"Nigger," Richards responded.
"Penis."
"Cock."
"Red."
"Black."
"Silver."
"Dagger."
"Rifle."
"Murder."
"Win."
"Money."
"Sex."
"Tests."
"Strike."
"Out."
The list continued; they went through over fifty words before the doctor clicked the stem of the stopwatch down and dropped his pen. "Good," he said. He folded his hands and looked at Richards seriously. "I have a final question, Ben. I won't say that I'll know a lie when I hear it, but the machine you're hooked up to will give a very strong indication one way or the other. Have you decided to try for qualification status in the Games out of any suicidal motivation?"
"No."
"What is your reason?"
"My little girl's sick. She needs a doctor. Medicine. Hospital care."
The ballpoint scratched. "Anything else?"
Richards was on the verge of saying no (it was none of their business) and then decided he would give it all. Perhaps because the doctor looked like that nearly forgotten dirty boy of his youth. Maybe only because it needed to be said once, to make it coalesce and take concrete shape, as things do when a man forces himself to translate unformed emotional reactions into spoken words.
"I haven't had work for a long time. I want to work again, even if it's only being the sucker-man in a loaded game. I want to work and support my family. I have pride. Do you have pride, Doctor?"
"It goes before a fall," the doctor said. He clicked the tip of his ballpoint in. "If you have nothing to add, Mr. Richards-" He stood up. That, and the switch back to his surname, suggested that the interview was over whether Richards had any more to say or not.
"No."
"The door is down the hall to your right. Good luck.
"Sure," Richards said.
MINUS 090 AND COUNTING
The group Richards had come in with was now reduced to four. The new waiting room was much smaller, and the whole group had been reduced roughly by the same figure of sixty percent. The last of the Y's and Z's straggled in at four-thirty. At four, an orderly had circulated with a tray of tasteless sandwiches. Richards got two of them and sat munching, listening to a pal named Rettenmund as he regaled Richards and a few others with a seemingly inexhaustible fund of dirty stories.
When the whole group was together, they were shunted into an elevator and lifted to the fifth floor. Their quarters were made up of a large common room, a communal lavatory, and the inevitable sleep-factory with its rows of cots.
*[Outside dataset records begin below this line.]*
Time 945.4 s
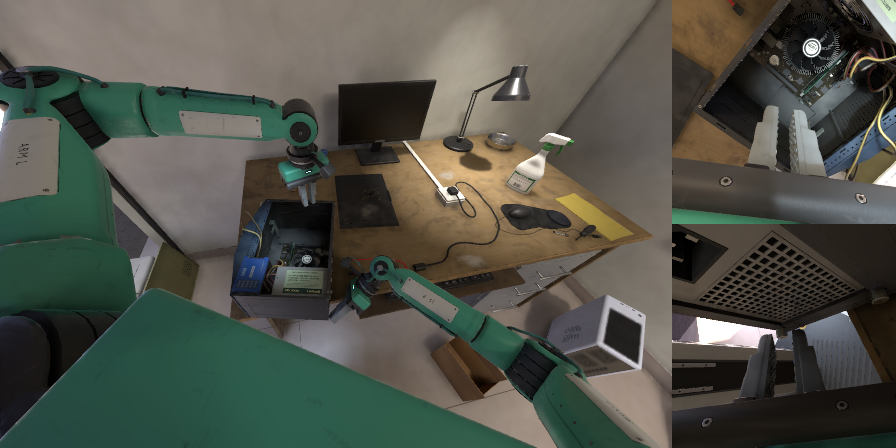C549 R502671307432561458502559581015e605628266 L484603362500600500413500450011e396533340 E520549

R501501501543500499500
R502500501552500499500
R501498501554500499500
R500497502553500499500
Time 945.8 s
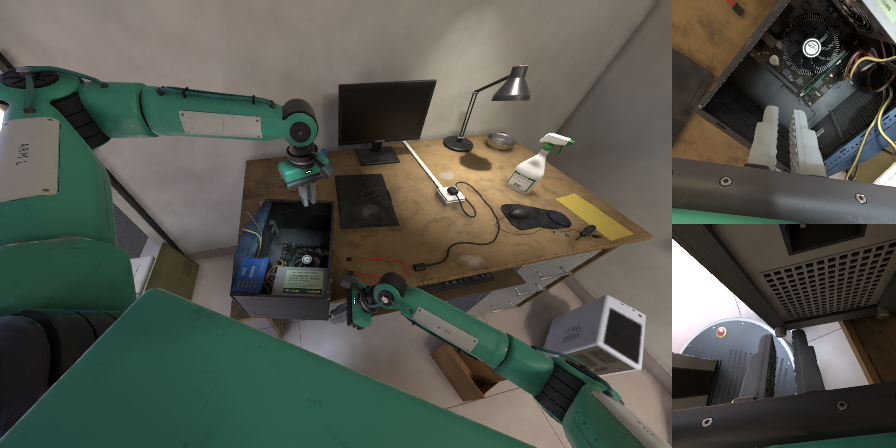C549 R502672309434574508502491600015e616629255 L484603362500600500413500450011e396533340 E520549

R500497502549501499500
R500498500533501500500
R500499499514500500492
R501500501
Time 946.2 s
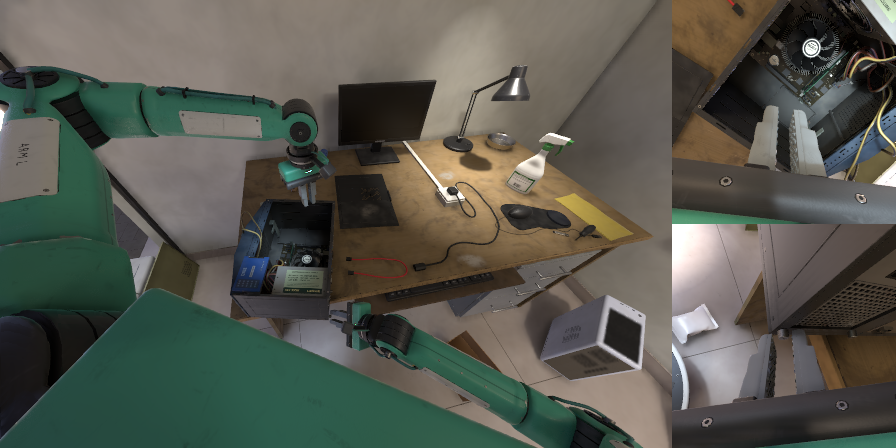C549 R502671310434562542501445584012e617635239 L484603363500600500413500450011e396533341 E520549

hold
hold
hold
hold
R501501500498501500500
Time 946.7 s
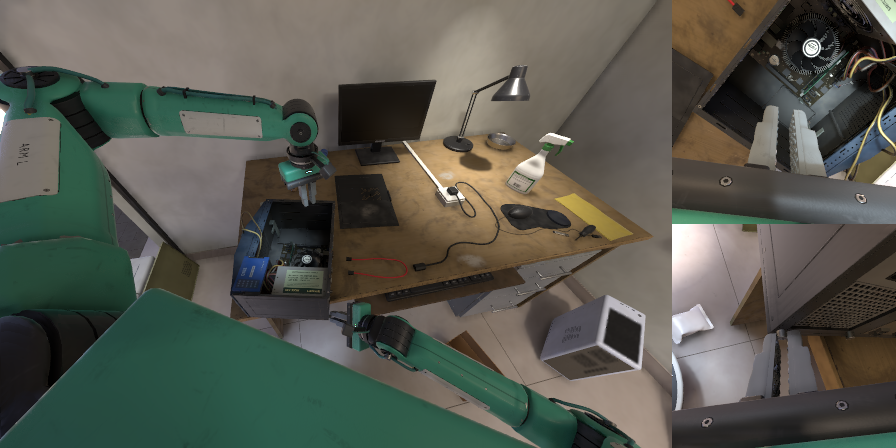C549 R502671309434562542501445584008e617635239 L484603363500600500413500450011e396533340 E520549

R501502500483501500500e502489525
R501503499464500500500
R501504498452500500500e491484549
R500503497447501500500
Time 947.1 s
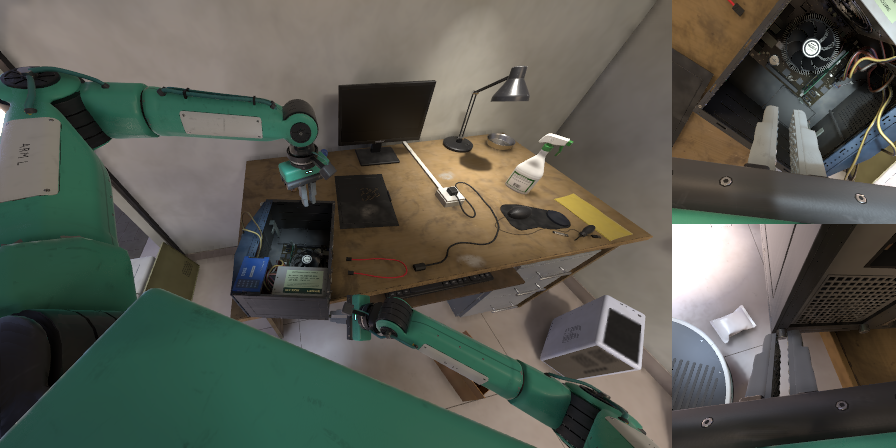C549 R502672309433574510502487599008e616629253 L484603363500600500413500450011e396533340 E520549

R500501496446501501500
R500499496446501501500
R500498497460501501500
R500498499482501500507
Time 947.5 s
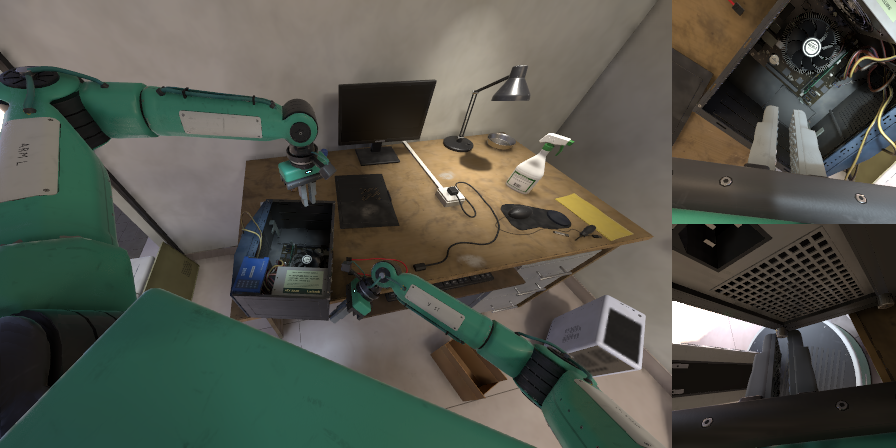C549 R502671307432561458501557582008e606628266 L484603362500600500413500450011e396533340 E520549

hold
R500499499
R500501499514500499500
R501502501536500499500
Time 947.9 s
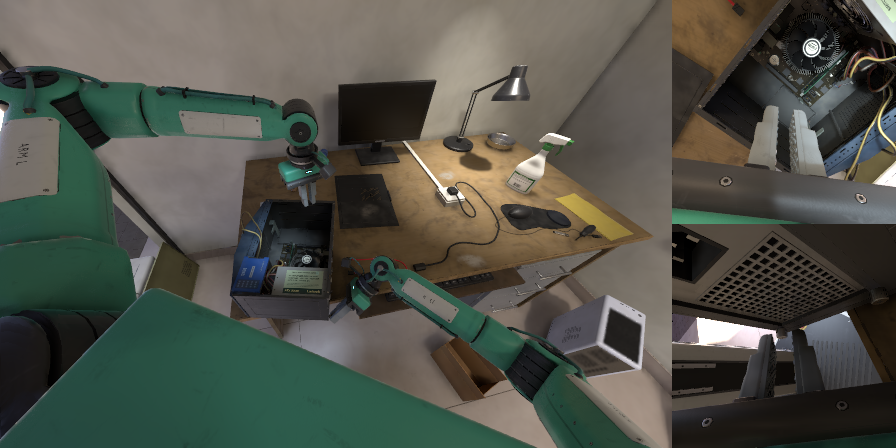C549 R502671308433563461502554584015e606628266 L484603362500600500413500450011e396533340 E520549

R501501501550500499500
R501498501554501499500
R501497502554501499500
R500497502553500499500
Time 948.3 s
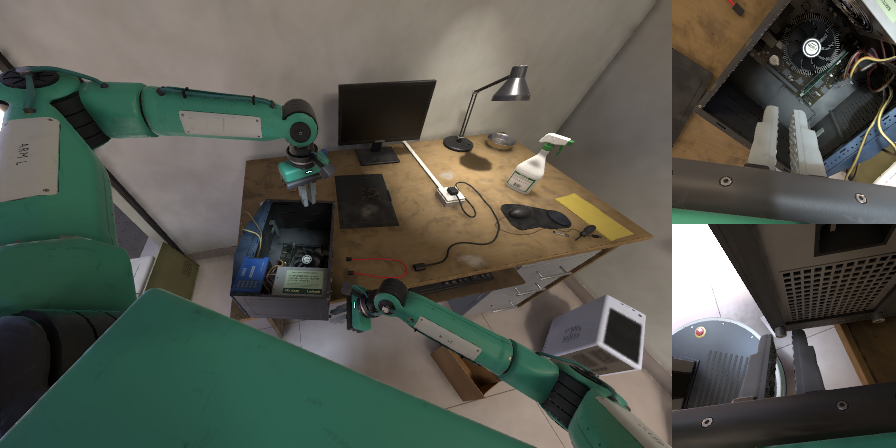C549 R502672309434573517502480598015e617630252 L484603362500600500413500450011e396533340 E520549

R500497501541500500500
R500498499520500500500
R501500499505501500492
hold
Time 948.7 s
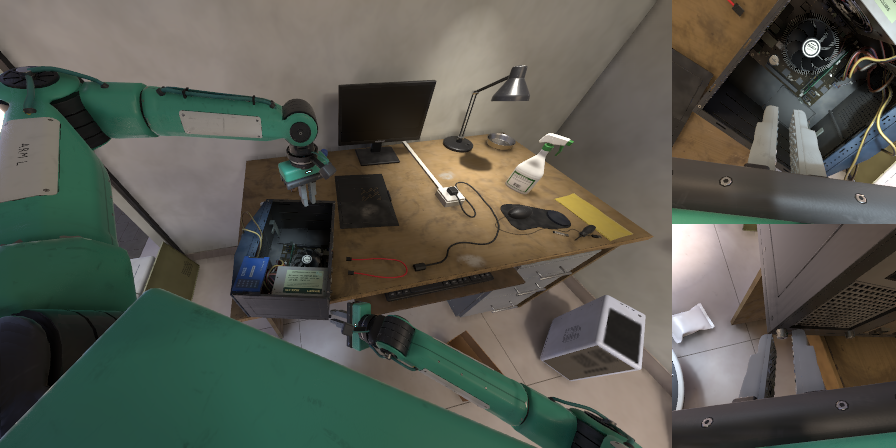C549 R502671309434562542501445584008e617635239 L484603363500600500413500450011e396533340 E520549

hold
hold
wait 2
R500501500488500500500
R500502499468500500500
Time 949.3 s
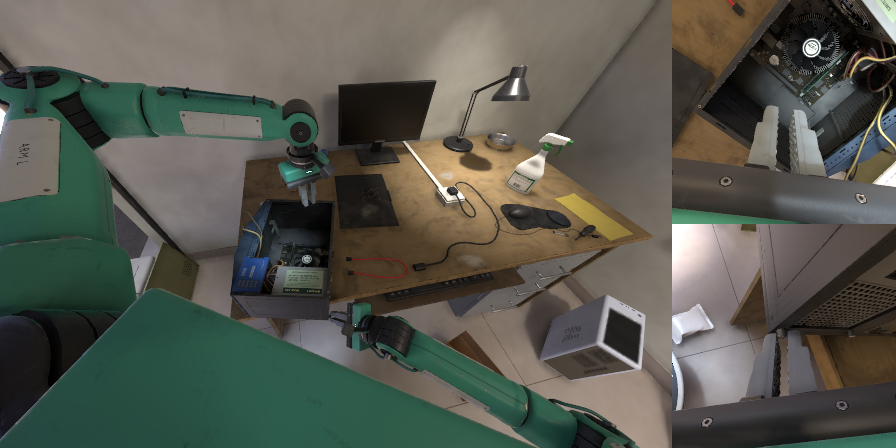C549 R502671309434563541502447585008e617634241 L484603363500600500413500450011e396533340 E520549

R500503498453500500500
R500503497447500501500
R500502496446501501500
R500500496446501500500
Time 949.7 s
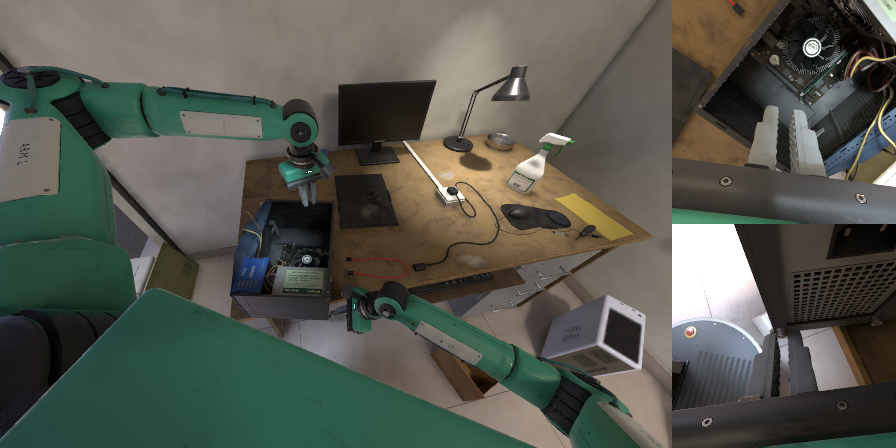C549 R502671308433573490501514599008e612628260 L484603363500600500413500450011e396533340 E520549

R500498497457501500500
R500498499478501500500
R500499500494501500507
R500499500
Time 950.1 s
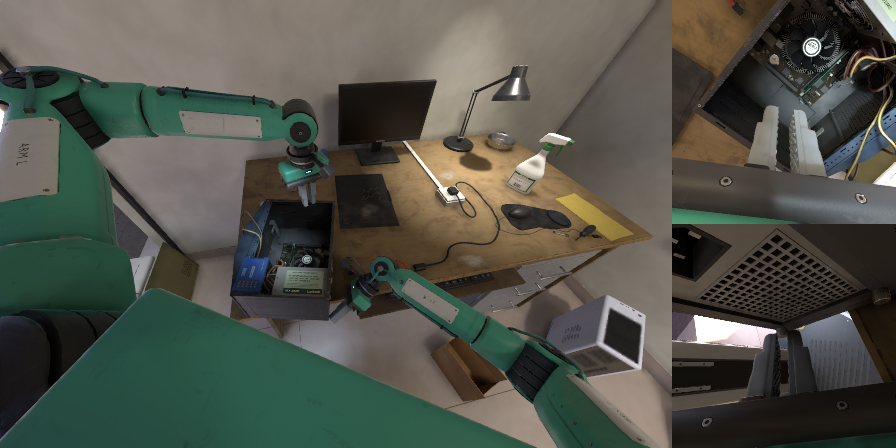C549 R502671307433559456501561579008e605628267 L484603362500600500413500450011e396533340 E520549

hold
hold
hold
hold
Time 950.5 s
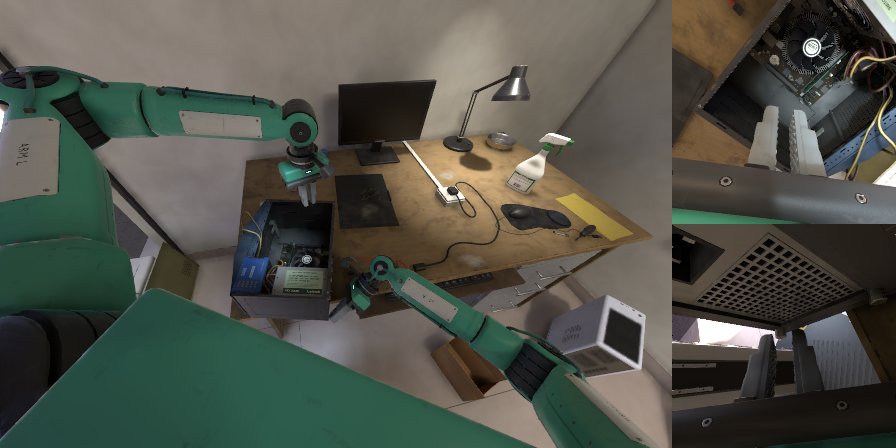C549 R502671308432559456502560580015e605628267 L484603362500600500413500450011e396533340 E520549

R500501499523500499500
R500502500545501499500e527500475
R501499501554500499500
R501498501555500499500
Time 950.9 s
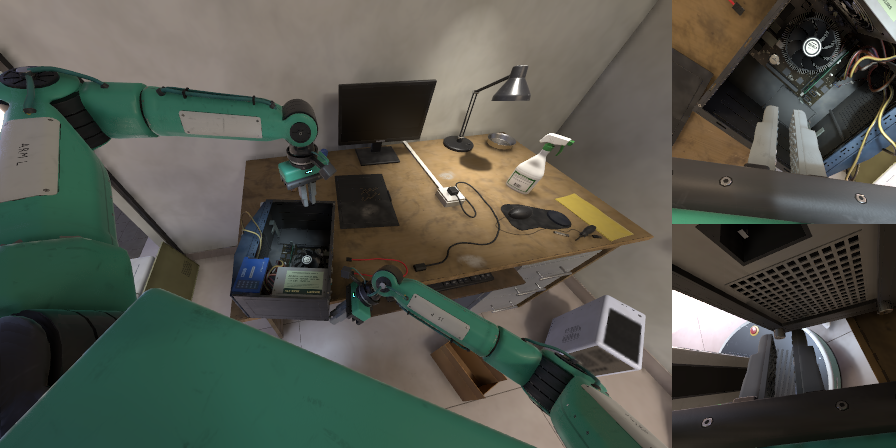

They were informed that a cafeteria down the hall would serve a hot meal at seven o'clock.
Richards sat still for a few minutes, then got up and walked over to the cop stationed by the door they had come in through. "Is there a telephone, pal?" He didn't expect they would be allowed to phone out, but the cop merely jerked his thumb toward the hall.
Richards pushed the door open a crack and peered out. Sure enough, there it was. Pay phone.
He looked at the cop again. "Listen, if you loan me fifty cents for the phone, I'll-"
"Screw off, Jack."
Richards held his temper. "I want to call my wife. Our kid is sick. Put yourself in my place, for Christ's sake."
The cop laughed: a short, chopping, ugly sound. "You types are all the same. A story for every day of the year. Technicolor and 3-D on Christmas and Mother's Day."
"You bastard," Richards said, and something in his eyes, the stance of his shoulders suddenly made the cop shift his gaze to the wall. "Aren't you married yourself? Didn't you ever find yourself strapped and have to borrow, even if it tasted like shit in your mouth?"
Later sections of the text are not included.